E' un piccolo borgo sorto verso la fine del settecento attorno
al baglio, sul sito di un precedente casale arabo. In basso,
nella stupenda cala limitata dai faraglioni e protetta da vecchie
torri di avvistamento, si trova la tonnara, conosciuta da tempo
immemorabile (è citata in documenti del 1200) ed attiva
fino a pochi anni addietro, con il baglio, gli edifici e i magazzini.

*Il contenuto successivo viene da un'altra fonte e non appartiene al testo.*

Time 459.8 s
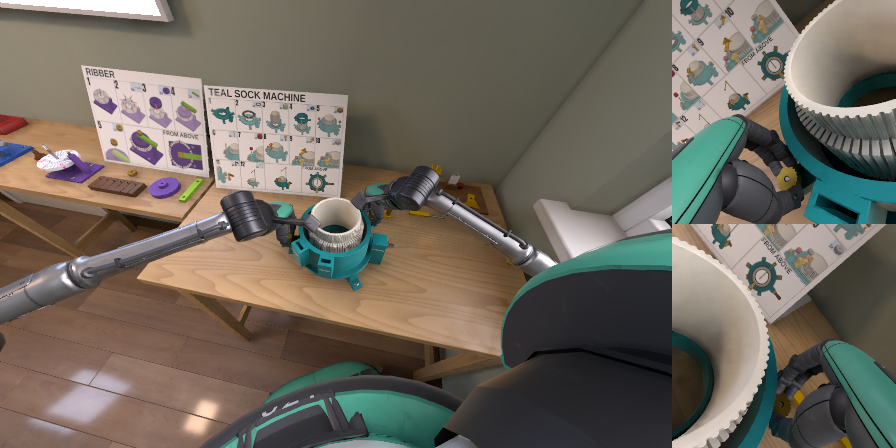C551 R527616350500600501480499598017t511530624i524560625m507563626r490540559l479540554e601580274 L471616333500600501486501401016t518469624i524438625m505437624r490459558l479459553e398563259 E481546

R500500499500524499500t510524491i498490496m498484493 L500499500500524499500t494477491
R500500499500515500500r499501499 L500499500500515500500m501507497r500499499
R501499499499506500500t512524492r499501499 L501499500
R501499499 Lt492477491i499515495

Vi si giunge da Castellammare percorrendo la statale 187 per
Trapani, imboccando la deviazione al Km 32.4, passando davanti
alla baia di Guidaloca sulla quale si erge una torre cilindrica
cinquecentesca. Il nome Scopello deriverebbe dal greco "scopelos"

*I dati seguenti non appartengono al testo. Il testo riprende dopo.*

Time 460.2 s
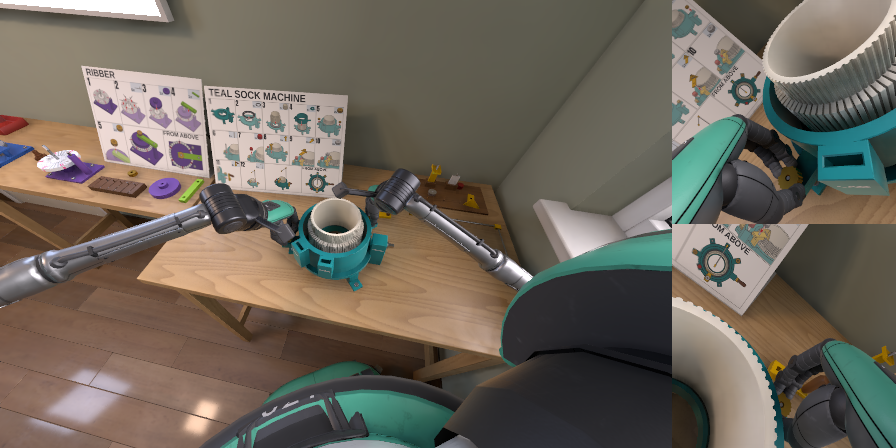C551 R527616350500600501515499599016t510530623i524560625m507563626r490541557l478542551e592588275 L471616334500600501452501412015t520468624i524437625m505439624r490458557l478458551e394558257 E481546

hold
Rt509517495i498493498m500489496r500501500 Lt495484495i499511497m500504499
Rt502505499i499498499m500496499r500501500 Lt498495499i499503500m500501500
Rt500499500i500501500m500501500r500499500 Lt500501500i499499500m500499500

(scoglio), dal latino "scopellum" (scoglio) e dall'arabo
"iscubul iactus" (scoglio alto).
Abitata sin dalla preistoria (reperti rinvenuti nelle grotte
dell'entroterra documentano la presenza umana a partire dal
Paleolitico), la zona era conosciuta da tempi antichissimi per
l'abbondanza dei tonni che si pescavano nel suo mare, tanto
da essere chiamata dai greci "Cetaria" cioè
"terra dei tonni".
Gli Arabi vi fondarono un casale abitato da pescatori e pastori
e, nel 1235, Federico II di Svevia, dopo averlo annesso con
tutto il feudo alla città di Monte San Giuliano, ne concesse
la proprietà ad un gruppo di coloni Piacentini che, però,
lo abbandonarono presto a causa delle continue incursioni piratesche.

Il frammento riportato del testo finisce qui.